Other CWP members were arrested, and Johnson was taken to jail after refusing to stop speaking, accusing the police and government of colluding with the Klansmen.
The aftermath
A week later, the CWP held a funeral march for their slain members. The city called a state of emergency, activating hundreds of National Guard members and police officers.
Hundreds gathered on the cold and rainy day for the march along a route lined with heavily armed National Guardsmen. The march ended at Maplewood Cemetery. While traditionally an all-Black cemetery, the four white victims of the massacre were buried there, while Sandi Smith, the sole Black victim, was buried in her South Carolina hometown.




Criminal trials for the Klansmen and Nazis accused of the shooting began in August 1980. CWP members didn’t participate in the trial and Dawson, the KKK informant, was not called to testify. The ambiguity over who fired the first shot seemed to confuse jurors.
The jury was nearly all-white, with many potential Black jurors dismissed over negative feelings towards the Klan. At least one juror was noted to have strong anti-Communist sentiments as a Cuban national.
Just over a year after the tragedy, a dead-locked jury returned a not-guilty verdict for David Matthews, Jerry Smith, Jack Fowler, Harold Flowers, and Billy Joe Franklin, the men who had been charged in the murders.
The Greensboro community was shocked, and some outraged, at the verdict, but Burlington-born Nazi Party Leader Harold Covington celebrated it and said he wanted to “create a ‘Carolina Free State’ in the Carolinas, free of non-white people, a home for racists.”

In 1983, Virgil Griffin, Eddie Dawson, David Matthews, Wayne Wood, Jerry Smith, Jack Fowler, Roy Toney, John Pridmore, and Milano Caudle were federally indicted on charges of conspiracy to violate federal law, conspiracy to violate the civil rights of a person because of their race or religion, and conspiracy to violate the civil rights of a person participating in an integrated activity. Wood, Smith, Fowler, and Toney were also charged with violation of civil rights that resulted in the injury or death of persons. There were other charges involving the assault of a member of the media and interfering with a federal investigation. Once again, the jury was all white.

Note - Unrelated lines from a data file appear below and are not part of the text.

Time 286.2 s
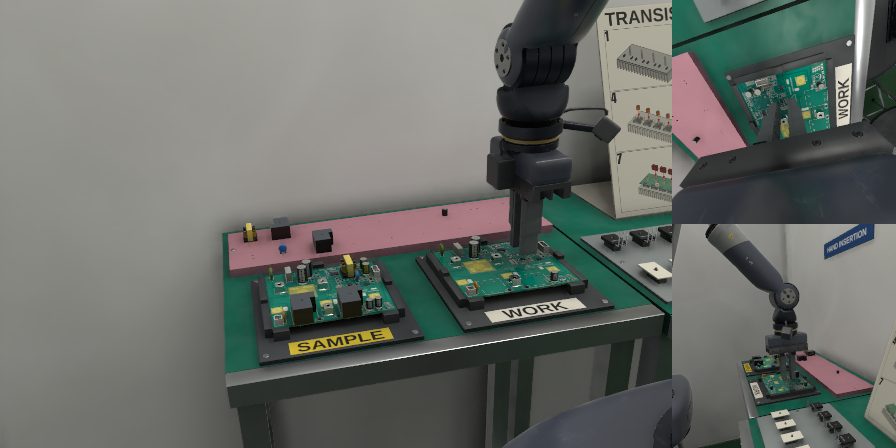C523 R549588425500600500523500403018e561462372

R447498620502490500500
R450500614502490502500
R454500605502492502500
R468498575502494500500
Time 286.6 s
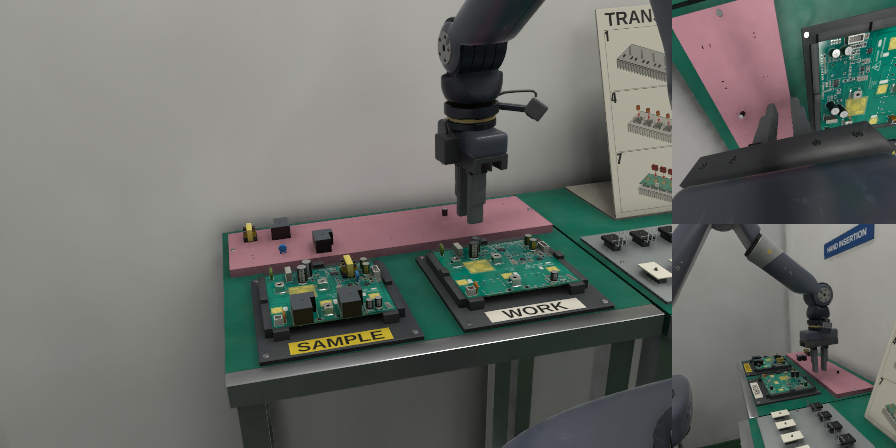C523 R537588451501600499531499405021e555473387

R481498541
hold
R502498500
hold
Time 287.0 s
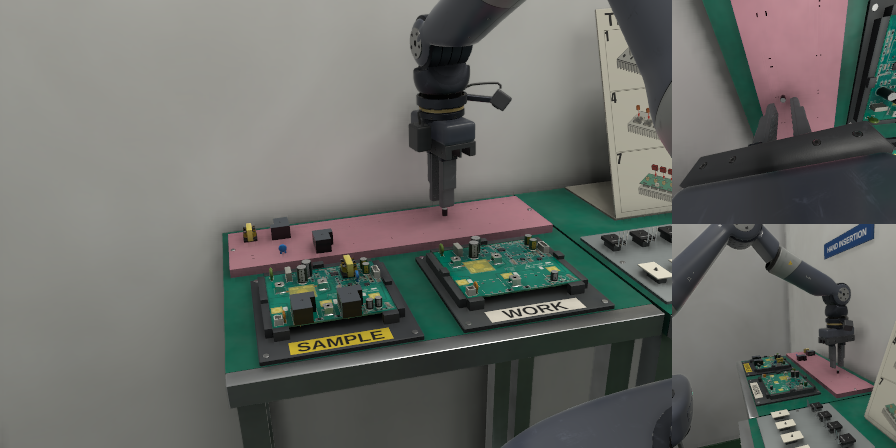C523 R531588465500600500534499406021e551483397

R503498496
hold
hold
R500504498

In April 1984, they were found not guilty on all 48 charges.
In a civil suit filed against the city, $351,500 was awarded to Nathan’s estate for his wrongful death and smaller amounts to survivors Tom Clark and Paul Bermanzohnm. No money was awarded to the estates of Waller, Cauce, Sampson, and Smith. No money has ever been paid to Bermanzohn or Clark, according to the GTRC report.
Now
Forty years after the massacre, survivors and witnesses reflected on the tragedy.
Michael Nathan’s widow, Marty, said in 2019, “There needs to be an apology but the apology is not just superficial, ‘Oh, we’re sorry for your loss.’ We all have gotten those apologies. Forty years later, there needs to be reckoning with this terrible, extra-judicial killing.”

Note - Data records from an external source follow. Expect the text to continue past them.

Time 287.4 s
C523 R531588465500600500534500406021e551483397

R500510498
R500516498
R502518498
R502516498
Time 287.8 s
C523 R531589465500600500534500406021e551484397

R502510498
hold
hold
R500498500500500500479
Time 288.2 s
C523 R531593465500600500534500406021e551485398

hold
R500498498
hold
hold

In 2020, the Greensboro City Council issued a formal apology, passing a resolution that acknowledged a “failure of any government action to effectively overcome the hate that precipitated the violence, to embrace the sorrow that resulted from the violence, and to reconcile all the vestiges of those heinous events in the years subsequent to 1979” and creating a scholarship fund in honor of the victims.
In the modern political landscape, the FBI has issued warnings about escalations in political violence, particularly from right-wing extremist groups like the Klan and Nazis.
These groups are still active within North Carolina itself. A report from the ADL noted that in 2022, Nazi groups such as the Goyim Defense League, National Socialist Action and National Socialist Legion and Klan groups like the East Coast Knights, Knights Party and Loyal White Knights still had a presence within the state. Liberal publication RawStory broke a story of a former Guilford County Sheriff’s Office deputy advertising Klan and Nazi ties while attempting to form “white nationalist training groups.”
“There’s nothing you can do about it. People still feel the loss,” Andrea Smith, a Greensboro resident who lives in the area, said in 2020.